Van Lennep in het Zuid-Bevelandse landschap

Peter Zwemer, adviseur erfgoed en landschap bij Erfgoed Zeeland beschrijft het landschap van Zuid-Beveland van begin de 19e eeuw.

Dat Van Lennep klaagt over de opgang valt te begrijpen. De veerhaven van Yerseke is een getijdehaven, zoals er zoveel zijn in Zeeland. Vaak kunnen schepen niet tot aan de dijk komen en moeten de passagiers de laatste meters over het schor lopen. Het dorp Yerseke ligt op een brede kreekrug die zuidwaarts richting Kruiningen loopt. Westelijk daarvan liep een geul die waarschijnlijk in de elfde eeuw is afgedamd. Bij deze dam, de Yersekendam, werd al snel een veerdienst met Gorishoek ingesteld. Deze veerdienst wordt voor het eerst genoemd in 1351, maar hoe lang deze toen al bestond, weten we niet. Omdat Yerseke zelf niet aan het water lag voor de Sint-Felixvloed van 1530, had de Yersekendam een belangrijke functie als haven van het dorp. Zodoende ontstond er een gelijknamige buurtschap aan deze dam.

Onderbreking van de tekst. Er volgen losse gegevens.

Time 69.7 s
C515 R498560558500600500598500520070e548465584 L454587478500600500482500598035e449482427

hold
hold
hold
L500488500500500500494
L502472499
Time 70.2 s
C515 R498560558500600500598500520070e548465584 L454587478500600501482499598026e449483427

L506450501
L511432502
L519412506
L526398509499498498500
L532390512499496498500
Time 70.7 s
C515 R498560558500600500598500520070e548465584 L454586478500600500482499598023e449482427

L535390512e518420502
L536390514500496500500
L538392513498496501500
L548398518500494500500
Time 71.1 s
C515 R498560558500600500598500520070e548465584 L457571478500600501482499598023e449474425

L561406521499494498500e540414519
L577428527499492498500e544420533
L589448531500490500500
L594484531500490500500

Jacob van Lennep ziet in het donker niet dat de paarden hem met een grote bocht om de Yerseke Moer heen brengen. Dit laaggelegen poelgebied is door inklinking en het weggraven van veen te nat en hobbelig geworden om met een kar te doorkruisen. Het is alleen geschikt als weiland voor schapen en koeien. Kort na hun tochtje begint men toch aan een gedeelte Postweg door de Moer. De hoger gelegen kreekruggetjes die door de moeren krioelen zijn zo smal dat ze ook niet rendabel zijn om er graan of andere gewassen op te verbouwen. Alleen op de kreekrug die van Schore via Vlake naar Wemeldinge loopt, liggen wat kleine percelen bouwland. Het dorp Vlake is ook benadeeld door de ligging op een smalle kreekrug in een voor landbouw ongeschikt gebied. De bevolking loopt al honderden jaren terug en in 1804 is de vervallen kerk na jaren leegstand gesloopt.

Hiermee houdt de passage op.